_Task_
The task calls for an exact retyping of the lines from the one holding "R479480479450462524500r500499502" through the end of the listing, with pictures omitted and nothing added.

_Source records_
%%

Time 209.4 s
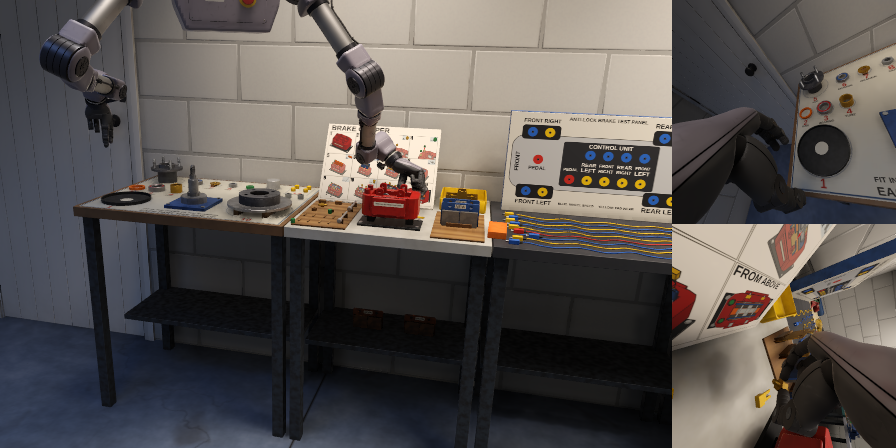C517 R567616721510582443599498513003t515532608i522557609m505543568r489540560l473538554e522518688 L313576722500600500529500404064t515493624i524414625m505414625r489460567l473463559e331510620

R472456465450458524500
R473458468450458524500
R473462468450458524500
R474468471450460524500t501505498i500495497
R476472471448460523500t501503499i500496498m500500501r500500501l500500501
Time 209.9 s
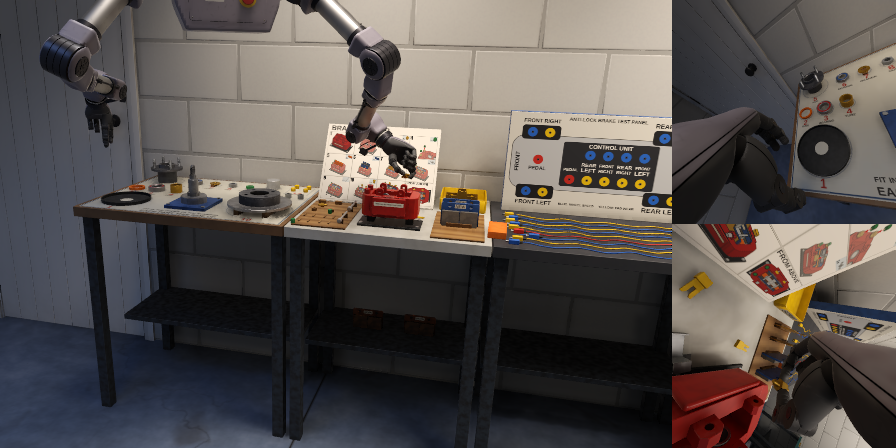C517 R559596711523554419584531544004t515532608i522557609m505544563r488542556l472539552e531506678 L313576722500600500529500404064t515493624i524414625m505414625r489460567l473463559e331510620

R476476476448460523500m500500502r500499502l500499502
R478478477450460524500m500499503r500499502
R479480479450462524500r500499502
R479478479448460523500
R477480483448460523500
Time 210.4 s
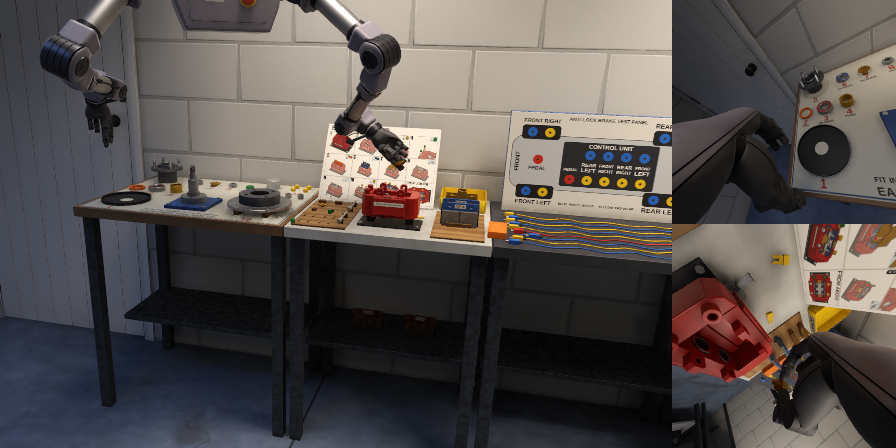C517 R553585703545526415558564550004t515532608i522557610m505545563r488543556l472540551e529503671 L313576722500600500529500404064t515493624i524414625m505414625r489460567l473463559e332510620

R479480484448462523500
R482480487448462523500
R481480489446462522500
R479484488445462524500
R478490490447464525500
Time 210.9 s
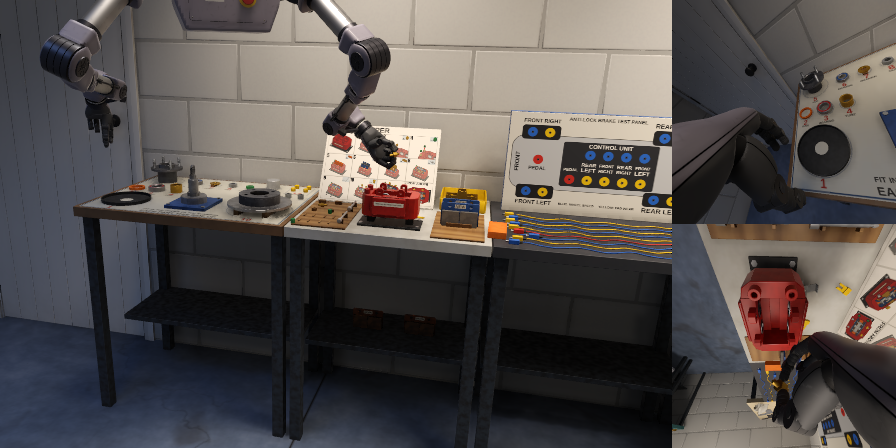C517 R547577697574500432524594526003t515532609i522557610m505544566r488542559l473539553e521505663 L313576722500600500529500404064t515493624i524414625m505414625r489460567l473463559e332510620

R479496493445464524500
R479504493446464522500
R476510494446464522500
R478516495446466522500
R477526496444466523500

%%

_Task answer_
R479480479450462524500r500499502
R479478479448460523500
R477480483448460523500
Time 210.4 s
C517 R553585703545526415558564550004t515532608i522557610m505545563r488543556l472540551e529503671 L313576722500600500529500404064t515493624i524414625m505414625r489460567l473463559e332510620

R479480484448462523500
R482480487448462523500
R481480489446462522500
R479484488445462524500
R478490490447464525500
Time 210.9 s
C517 R547577697574500432524594526003t515532609i522557610m505544566r488542559l473539553e521505663 L313576722500600500529500404064t515493624i524414625m505414625r489460567l473463559e332510620

R479496493445464524500
R479504493446464522500
R476510494446464522500
R478516495446466522500
R477526496444466523500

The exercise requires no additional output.